Future directions: Developing "game-resistance" into a benchmark (laundering robust score) for standard AI reviewer system evaluations; studying the failure boundaries when launderers change more than style (e.g., adding fake experiments).

vs. Bianchi et al. 2025b (AI reviewer agent): This paper reuses their agent but shifts the research question from "can it review" to "should it be automated," providing counterexamples.
vs. Goldberg et al. 2024 (NeurIPS LLM checklist): Similarly reveals that AI tools can be gamed, but this paper lowers the gaming threshold to zero-shot optimization, making the threat more pervasive.
vs. Lin et al. 2025b (targeted adversarial attacks): While they use character-level perturbations, this paper uses natural language rewriting, lowering the attacker's barrier by an order of magnitude.
vs. Kleinberg & Raghavan 2021 (algorithmic monoculture): First empirical application of this theoretical framework to the academic peer review scenario.

Rating¶

Novelty: ⭐⭐⭐⭐ First to decompose "review automation" into two testable conditions and propose paper laundering as a new threat.
Experimental Thoroughness: ⭐⭐⭐⭐ Combines real-world data and controlled experiments with a 24-cell grid for internal/external validity, though the 60-paper scale remains modest.
Writing Quality: ⭐⭐⭐⭐⭐ A model position paper with a clear logical chain, addressing counterarguments pointwise (§5), and providing its own AI review results.
Value: ⭐⭐⭐⭐⭐ Extremely timely topic with direct influence on conference policies and community consensus.

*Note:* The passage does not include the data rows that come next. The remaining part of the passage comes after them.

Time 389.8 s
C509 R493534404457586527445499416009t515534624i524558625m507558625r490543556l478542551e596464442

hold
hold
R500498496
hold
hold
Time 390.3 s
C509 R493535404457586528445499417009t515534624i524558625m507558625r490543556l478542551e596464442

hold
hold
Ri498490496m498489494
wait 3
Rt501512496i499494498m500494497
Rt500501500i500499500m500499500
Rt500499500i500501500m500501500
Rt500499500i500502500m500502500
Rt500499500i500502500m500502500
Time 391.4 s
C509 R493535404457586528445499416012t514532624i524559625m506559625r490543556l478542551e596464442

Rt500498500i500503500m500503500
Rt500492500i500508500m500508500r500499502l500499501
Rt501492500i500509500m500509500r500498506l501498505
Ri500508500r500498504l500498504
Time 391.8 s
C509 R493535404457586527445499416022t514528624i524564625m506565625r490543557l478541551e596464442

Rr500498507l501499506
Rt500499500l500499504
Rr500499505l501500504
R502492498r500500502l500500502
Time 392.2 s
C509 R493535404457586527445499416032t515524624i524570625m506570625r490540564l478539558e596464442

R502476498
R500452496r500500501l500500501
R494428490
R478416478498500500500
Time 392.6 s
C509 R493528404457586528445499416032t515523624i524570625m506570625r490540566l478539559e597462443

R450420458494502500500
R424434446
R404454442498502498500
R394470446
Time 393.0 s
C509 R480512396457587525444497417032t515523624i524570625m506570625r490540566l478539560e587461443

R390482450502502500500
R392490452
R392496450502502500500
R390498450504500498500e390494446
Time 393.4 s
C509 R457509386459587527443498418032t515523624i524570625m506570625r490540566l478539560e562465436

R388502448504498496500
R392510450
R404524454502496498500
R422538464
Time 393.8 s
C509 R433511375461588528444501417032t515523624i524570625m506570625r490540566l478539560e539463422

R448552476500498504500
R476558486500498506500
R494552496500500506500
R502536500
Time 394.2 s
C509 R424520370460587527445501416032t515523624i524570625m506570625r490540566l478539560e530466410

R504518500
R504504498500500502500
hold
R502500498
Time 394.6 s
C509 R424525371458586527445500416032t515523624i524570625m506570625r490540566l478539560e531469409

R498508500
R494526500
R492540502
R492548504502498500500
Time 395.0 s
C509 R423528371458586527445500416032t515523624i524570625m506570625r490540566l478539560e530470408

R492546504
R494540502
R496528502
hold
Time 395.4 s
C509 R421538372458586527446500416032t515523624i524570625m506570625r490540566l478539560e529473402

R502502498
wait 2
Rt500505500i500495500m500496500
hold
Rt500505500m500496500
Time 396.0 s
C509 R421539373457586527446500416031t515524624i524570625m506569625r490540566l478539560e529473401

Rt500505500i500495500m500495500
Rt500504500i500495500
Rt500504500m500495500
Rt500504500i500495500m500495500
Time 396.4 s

Data Slice	InterSim Mean	\(p\)-value	Cohen's \(d\)
Pure AI Reviews	0.486	\(<10^{-4}\)	0.29
Reviews with Human Contribution	0.467	—	—
Weaknesses+Questions sections only	—	\(<10^{-4}\)	0.35

Metric	Value
Avg. Paired Score Gain	\(+0.45\)
Wilcoxon Significance	\(p<0.001\) (almost all cells)
Single Paper Laundering Cost	≈ $0.25
Paper Similarity Increase	+6.5% (\(d=1.02\))

Slice / Configuration	Key Findings	Description
Restricting sections to weakness+question	IntraSim \(d\) from 1.47 → 1.93	Convergence is not just boilerplate; it penetrates critical sections.
GPT reviewer + GPT launderer	Largest score gain	Replicates self-preference bias (Panickssery 2024).
Claude reviewer	Smaller score gain	Cross-family launderer attacks still work but are weaker.
AI vs. Human Predictive Power	AUC 0.710 vs. 0.822 (n=8,015)	Human scores better predict final decisions.
AI–AI vs. AI–Human Correlation	\(r=0.49\) vs. \(r=0.15\)	AI fails consistently rather than aligning with humans.